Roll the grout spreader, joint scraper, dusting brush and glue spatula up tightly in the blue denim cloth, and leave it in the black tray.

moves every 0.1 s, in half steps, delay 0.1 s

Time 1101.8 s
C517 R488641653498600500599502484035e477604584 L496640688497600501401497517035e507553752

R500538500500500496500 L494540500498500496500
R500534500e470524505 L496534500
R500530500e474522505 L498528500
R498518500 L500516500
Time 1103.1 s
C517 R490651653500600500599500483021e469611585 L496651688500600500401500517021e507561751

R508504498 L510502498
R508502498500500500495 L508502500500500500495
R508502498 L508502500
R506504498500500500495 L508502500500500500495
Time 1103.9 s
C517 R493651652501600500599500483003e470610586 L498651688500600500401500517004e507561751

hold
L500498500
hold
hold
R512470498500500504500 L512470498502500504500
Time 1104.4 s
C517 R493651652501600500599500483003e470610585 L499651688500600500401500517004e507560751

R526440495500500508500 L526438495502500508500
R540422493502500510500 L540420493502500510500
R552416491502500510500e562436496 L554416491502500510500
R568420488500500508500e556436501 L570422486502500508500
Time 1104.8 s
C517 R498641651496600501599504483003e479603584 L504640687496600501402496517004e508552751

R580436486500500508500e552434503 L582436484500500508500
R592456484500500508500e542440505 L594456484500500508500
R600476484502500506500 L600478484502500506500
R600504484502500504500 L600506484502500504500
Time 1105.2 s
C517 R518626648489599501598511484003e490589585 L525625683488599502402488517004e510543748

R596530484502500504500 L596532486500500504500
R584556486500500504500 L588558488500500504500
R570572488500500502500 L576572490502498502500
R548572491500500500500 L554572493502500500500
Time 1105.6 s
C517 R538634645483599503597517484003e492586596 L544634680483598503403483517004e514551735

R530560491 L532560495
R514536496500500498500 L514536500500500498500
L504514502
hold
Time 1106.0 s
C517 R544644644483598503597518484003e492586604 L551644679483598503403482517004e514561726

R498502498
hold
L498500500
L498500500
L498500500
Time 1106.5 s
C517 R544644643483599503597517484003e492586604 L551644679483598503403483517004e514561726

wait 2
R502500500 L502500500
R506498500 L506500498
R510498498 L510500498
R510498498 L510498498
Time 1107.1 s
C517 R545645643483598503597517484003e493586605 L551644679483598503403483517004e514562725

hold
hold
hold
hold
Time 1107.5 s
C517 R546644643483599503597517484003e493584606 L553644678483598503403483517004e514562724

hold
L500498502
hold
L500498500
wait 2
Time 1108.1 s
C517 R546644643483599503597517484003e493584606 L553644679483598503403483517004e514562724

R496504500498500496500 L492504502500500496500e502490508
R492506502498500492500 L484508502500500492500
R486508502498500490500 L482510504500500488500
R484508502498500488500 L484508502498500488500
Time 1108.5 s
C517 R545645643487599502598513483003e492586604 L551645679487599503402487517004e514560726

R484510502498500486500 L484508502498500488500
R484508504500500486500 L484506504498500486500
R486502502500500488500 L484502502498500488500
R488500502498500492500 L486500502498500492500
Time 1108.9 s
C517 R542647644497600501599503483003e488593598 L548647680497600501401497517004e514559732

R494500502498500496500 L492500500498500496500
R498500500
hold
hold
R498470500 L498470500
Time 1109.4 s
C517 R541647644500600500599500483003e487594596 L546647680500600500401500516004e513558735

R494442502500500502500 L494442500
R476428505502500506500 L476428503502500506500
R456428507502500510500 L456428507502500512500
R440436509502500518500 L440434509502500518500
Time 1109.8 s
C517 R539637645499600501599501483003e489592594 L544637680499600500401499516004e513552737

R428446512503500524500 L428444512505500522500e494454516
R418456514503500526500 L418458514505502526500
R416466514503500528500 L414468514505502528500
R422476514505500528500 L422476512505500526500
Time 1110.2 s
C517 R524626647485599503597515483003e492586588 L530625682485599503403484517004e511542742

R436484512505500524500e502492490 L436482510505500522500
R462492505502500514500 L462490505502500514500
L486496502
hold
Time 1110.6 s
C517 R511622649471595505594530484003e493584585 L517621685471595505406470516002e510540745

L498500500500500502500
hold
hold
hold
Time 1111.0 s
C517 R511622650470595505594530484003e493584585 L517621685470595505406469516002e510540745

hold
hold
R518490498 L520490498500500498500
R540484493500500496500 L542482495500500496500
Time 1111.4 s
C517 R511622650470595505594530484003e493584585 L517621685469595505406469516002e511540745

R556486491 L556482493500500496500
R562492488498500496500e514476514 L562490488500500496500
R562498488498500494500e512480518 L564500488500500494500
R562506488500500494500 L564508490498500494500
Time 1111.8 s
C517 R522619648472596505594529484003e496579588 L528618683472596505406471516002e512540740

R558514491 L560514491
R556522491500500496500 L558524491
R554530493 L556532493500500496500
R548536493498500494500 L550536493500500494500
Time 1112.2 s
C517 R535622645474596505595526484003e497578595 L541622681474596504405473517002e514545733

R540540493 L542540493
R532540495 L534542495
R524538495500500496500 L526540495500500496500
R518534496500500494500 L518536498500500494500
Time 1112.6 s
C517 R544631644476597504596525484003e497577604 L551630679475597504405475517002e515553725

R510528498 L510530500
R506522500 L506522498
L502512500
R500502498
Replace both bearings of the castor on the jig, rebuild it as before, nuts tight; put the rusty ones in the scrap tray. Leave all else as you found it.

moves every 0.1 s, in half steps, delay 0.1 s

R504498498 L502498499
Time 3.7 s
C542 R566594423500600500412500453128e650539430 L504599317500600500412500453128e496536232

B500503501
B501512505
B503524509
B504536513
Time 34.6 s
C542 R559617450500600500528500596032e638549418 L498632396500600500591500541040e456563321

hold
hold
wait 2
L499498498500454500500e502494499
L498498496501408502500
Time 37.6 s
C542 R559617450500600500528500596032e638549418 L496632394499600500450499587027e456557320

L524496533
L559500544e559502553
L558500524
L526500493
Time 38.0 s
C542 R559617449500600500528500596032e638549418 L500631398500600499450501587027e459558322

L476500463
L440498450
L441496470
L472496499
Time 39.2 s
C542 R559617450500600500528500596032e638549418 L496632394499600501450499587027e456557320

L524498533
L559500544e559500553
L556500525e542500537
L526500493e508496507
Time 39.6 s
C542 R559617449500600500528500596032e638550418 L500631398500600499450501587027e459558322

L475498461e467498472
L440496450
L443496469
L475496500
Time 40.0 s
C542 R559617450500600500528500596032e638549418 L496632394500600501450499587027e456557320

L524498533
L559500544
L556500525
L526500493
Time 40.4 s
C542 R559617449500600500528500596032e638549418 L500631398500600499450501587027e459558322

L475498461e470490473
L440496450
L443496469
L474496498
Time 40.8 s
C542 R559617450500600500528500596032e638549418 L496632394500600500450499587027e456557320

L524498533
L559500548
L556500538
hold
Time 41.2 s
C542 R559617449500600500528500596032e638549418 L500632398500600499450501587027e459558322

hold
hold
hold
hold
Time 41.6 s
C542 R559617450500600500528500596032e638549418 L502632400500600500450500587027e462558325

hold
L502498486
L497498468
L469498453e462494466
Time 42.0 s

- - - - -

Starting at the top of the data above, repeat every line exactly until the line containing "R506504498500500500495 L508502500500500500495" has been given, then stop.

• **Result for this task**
Roll the grout spreader, joint scraper, dusting brush and glue spatula up tightly in the blue denim cloth, and leave it in the black tray.

moves every 0.1 s, in half steps, delay 0.1 s

Time 1101.8 s
C517 R488641653498600500599502484035e477604584 L496640688497600501401497517035e507553752

R500538500500500496500 L494540500498500496500
R500534500e470524505 L496534500
R500530500e474522505 L498528500
R498518500 L500516500
Time 1103.1 s
C517 R490651653500600500599500483021e469611585 L496651688500600500401500517021e507561751

R508504498 L510502498
R508502498500500500495 L508502500500500500495
R508502498 L508502500
R506504498500500500495 L508502500500500500495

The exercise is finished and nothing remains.